A new recrystallization technique called Metal Induced Lateral Crystallization (MILC) has been proposed [4] to form a high quality silicon film in which thin film transistors (TFT) can be formed. Initially, a 3000 Angstroms layer of oxide is formed on a silicon wafer. 1000 Angstroms of amorphous silicon was deposited at 550° C., followed by 3000 Angstroms of low temperature oxide (LTO). An elongate trench was then opened next to the desired region for crystallisation, and 100 Angstroms of Ni was deposited in a layer covering the surface of the structure and in particular covering the bottom and side walls of the trench. Lateral crystallisation was carried out at 550° C. for 25 hours. It was found that crystallisation of the amorphous silicon proceeded to either side of the trench such that the interface between the crystallised and amorphous silicon gradually moved away from the trench (analogous to a spreading wavefront) at about 2.5 micrometers per hour. The Ni and LTO were then completely removed, and the wafers subsequently annealed at 900° C. for 30 minutes to enlarge the silicon grains. Conventional techniques were then used to form NMOS and PMOS transistors in the grains, and it was found that the grains were large enough that most devices having a 1 micrometer channel length and a channel direction perpendicular to the length direction of the trench, were substantially in a single grain and thus exhibited useful properties. However, devices with a longer channel (e.g. 9 micrometers) could not be formed entirely within a single grain, Furthermore, devices in which the channel length was parallel to the trench length could not be formed entirely within a single grain, even if the channel length was as short as 1 micrometer, since in this direction grain boundaries occurred at random positions. The authors mentioned a couple of applications for the proposed TFTs, including forming 3-D stacked circuits.
SUMMARY OF THE INVENTION
The present invention aims to provide new and useful methods and apparatus for integrated circuit fabrication.
In general terms, the present invention proposes that metal-induced lateral crystallisation is performed while controlling the positions of the grain boundaries normal to the crystallisation direction. By doing this, it can be ensured that the grains are correctly positioned for subsequent formation of electronic devices within them.
In a first technique, the grains are positioned by depositing the metal which induces the crystallisation in strips which are only as long as corresponding achievable grains.
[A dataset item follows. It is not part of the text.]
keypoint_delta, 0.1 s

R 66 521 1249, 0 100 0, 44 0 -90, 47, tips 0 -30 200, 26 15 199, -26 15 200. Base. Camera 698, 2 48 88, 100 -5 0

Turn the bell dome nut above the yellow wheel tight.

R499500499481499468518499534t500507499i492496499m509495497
In other words, each grain is formed due to a corresponding strip, and in a position corresponding to the location of the strip.
In a second technique, which may be used in combination with the first technique, the grains are positioned by a patterning of the amorphous semiconductor which is to be used to form the grains.
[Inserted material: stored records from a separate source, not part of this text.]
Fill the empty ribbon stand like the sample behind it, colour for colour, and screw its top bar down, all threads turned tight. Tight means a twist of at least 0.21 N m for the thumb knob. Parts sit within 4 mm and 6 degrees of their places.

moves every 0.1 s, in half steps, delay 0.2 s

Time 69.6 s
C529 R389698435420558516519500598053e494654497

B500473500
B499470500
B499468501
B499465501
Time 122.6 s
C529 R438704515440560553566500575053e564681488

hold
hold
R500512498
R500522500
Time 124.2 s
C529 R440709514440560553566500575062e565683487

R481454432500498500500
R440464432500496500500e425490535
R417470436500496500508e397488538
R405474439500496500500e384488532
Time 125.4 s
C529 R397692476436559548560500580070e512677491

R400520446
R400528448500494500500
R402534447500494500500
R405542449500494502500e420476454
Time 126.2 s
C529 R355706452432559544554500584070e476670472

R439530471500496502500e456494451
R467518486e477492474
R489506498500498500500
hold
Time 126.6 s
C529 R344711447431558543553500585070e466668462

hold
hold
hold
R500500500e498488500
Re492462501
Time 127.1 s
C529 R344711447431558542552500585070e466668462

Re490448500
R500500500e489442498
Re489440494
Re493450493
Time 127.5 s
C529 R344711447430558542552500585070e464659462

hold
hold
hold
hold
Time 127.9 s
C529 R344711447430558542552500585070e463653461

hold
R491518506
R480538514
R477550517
Although the invention can be expressed in terms of methods for forming integrated circuits, it also covers apparatus adapted to perform the methods, and to the products of the methods.
The present invention makes it possible to fabricate electronic circuit elements, especially transistors, in a simple and flexible manner.
It further makes it possible to fabricate 3 dimensional structures which, unlike existing 3D structures, may have any number of layers of circuit elements, not just two.
Also, the present invention may be performed without the use of special processing technology. It is compatible with current 2D technology.
Since transistors can be precisely located on a crystal grain, transistors with single crystal performance can be formed on polysilicon films with precise control. Thus, the present invention makes it possible to solve the problem of poor performance of transistors formed on polysilicon film.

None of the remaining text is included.